Before the annotation process, the SCG signals were filtered using a forward-backward third-order low-pass Butterworth filter with a cutoff frequency of 60 Hz to smooth the signal and attenuate any high-frequency noise, thus promoting peaks that were fiducial points. This filter was followed by a forward-backward third-order high-pass Butterworth filter with a cutoff frequency of 1 Hz to remove any low-frequency noise. The SCG signals were annotated in full length.

2.5 Conversion from manually annotated fiducial points to ground truth segmentation maps

The annotated fiducial points were converted into 19 binary SMs with the same number of samples as the corresponding SCG in order to convert the fiducial point timings into semantic segmentation maps that U-Net models are generally suitable for predicting. Additionally, the binary SMs represented intervals between the different fiducial point timings, which added temporal and contextual information for the U-Net to recognize. The fiducial points Es and Bd were determined by their subsequent valley fiducial and were therefore not included in the semantic segmentation.

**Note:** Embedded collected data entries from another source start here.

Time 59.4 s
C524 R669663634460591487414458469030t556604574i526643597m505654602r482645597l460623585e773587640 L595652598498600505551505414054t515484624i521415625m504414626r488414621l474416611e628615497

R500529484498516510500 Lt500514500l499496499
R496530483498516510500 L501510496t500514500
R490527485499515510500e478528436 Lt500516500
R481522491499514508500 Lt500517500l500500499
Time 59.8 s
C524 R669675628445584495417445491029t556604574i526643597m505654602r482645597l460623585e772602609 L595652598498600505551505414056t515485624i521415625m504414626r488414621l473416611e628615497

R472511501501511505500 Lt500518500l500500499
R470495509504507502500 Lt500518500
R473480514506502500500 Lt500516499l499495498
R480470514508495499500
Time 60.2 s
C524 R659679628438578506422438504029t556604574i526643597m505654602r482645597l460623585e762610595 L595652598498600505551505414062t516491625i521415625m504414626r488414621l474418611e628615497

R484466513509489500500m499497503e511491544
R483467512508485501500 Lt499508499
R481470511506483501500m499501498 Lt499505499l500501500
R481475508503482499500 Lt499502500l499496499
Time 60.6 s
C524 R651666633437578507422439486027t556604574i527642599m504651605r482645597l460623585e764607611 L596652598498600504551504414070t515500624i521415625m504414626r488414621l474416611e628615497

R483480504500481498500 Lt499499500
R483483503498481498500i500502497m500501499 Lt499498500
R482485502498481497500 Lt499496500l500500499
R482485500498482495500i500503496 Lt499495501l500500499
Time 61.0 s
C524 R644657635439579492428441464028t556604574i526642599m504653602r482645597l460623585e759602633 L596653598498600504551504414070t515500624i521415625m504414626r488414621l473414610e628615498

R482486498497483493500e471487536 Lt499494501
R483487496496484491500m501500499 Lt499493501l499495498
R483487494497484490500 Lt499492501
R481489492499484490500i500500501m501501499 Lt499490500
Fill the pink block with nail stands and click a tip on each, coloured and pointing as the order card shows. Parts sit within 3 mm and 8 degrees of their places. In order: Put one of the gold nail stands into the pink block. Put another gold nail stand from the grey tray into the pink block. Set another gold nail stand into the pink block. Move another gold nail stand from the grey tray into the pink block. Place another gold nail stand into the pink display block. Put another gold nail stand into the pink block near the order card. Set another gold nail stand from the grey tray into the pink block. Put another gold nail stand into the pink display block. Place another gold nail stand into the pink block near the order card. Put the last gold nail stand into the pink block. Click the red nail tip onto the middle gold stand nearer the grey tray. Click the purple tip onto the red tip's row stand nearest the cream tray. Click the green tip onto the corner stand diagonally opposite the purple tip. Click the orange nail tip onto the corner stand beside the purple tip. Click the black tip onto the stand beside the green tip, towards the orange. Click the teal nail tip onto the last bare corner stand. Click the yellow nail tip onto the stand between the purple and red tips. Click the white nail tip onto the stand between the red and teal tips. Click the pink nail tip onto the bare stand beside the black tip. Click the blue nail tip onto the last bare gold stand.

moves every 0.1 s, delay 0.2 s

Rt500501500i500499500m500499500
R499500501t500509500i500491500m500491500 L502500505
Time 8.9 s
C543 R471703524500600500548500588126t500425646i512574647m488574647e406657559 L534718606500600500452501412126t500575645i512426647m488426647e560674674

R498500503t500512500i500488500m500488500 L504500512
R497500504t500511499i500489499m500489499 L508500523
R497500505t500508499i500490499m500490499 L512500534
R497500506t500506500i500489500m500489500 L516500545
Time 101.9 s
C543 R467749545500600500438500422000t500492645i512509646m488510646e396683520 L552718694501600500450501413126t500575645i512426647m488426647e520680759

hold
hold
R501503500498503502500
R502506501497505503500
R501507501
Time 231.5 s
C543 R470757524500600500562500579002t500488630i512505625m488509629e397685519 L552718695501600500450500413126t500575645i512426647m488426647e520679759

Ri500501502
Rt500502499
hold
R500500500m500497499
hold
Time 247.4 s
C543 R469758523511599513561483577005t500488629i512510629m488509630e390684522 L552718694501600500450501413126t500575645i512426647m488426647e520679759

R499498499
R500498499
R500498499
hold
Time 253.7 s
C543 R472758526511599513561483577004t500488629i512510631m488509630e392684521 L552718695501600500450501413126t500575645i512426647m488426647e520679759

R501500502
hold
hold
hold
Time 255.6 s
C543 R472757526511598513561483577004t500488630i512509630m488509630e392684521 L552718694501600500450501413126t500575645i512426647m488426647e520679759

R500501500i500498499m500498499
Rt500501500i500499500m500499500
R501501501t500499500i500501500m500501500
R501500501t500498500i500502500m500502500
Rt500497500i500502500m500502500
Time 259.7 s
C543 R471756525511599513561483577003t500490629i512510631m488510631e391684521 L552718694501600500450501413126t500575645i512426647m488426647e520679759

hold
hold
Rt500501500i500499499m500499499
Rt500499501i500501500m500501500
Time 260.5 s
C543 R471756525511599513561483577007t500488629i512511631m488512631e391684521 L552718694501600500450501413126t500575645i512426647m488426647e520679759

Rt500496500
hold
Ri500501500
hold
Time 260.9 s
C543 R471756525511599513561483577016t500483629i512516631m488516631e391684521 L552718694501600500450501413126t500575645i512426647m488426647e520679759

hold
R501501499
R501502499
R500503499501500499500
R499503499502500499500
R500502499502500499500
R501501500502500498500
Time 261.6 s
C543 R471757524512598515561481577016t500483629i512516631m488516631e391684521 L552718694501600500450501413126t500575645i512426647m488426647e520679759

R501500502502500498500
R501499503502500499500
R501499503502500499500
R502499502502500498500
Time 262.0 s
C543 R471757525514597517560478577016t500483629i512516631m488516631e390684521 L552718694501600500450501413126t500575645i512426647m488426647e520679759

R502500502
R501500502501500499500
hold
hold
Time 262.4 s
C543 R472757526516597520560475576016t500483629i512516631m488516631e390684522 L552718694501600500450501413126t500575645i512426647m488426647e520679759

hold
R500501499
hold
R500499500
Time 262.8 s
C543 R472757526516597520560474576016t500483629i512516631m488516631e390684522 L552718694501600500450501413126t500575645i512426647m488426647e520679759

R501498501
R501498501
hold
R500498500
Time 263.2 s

The process of converting the 11 manually annotated fiducial points to 19 SMs is illustrated in Figure 2 for one beat. The process was repeated for the entire signal. An SM was created for each unique combination of fiducial points in each complex independently, resulting in 15 SMs from the systolic complex, namely, Cs–Ds, Cs–Fs, Cs–Gs, Cs–Ks, Cs–Ls, Ds–Fs, Ds–Gs, Ds–Ks, Ds–Ls, Fs–Gs, Fs–Ks, Fs–Ls, Gs–Ks, Gs–Ls, and Ks–Ls, and three from the diastolic complex, namely, Cd–Dd, Cd–Ed, and Dd–Ed. The last SM was a no-event SM, indicating that no fiducial point interval was present.

Figure 2

Figure 2. The process of generating SMs for a single heartbeat. Each combination of fiducial points within each complex was identified, thus defining the unique intervals for which the samples in the corresponding SM were set to 1. In the no-event SM (SM19), these samples were set to 1, and the corresponding samples in all the other SMs were 0. Note that the signals were not segmented into beats prior to the annotation. This is just an illustration for one beat in a sequence for convenience.

Each SM had the same number of samples as the SCG. In each SM, the samples between the given set of fiducial points were set to 1 within a beat, while the others were set to 0, e.g., for the Cs–Ds SM, the samples within these fiducial points in the same beat were set to 1. Therefore, a sequence of consecutive samples assumed to be 1 in an SM would indicate the number of samples within the given fiducial point interval in each heartbeat. Such a sequence is referred to as a sequence of ones, i.e., each SM would include multiple sequences of ones. Finally, the 19th SM was created by setting each sample to 1 if all other SMs were 0 for that sample.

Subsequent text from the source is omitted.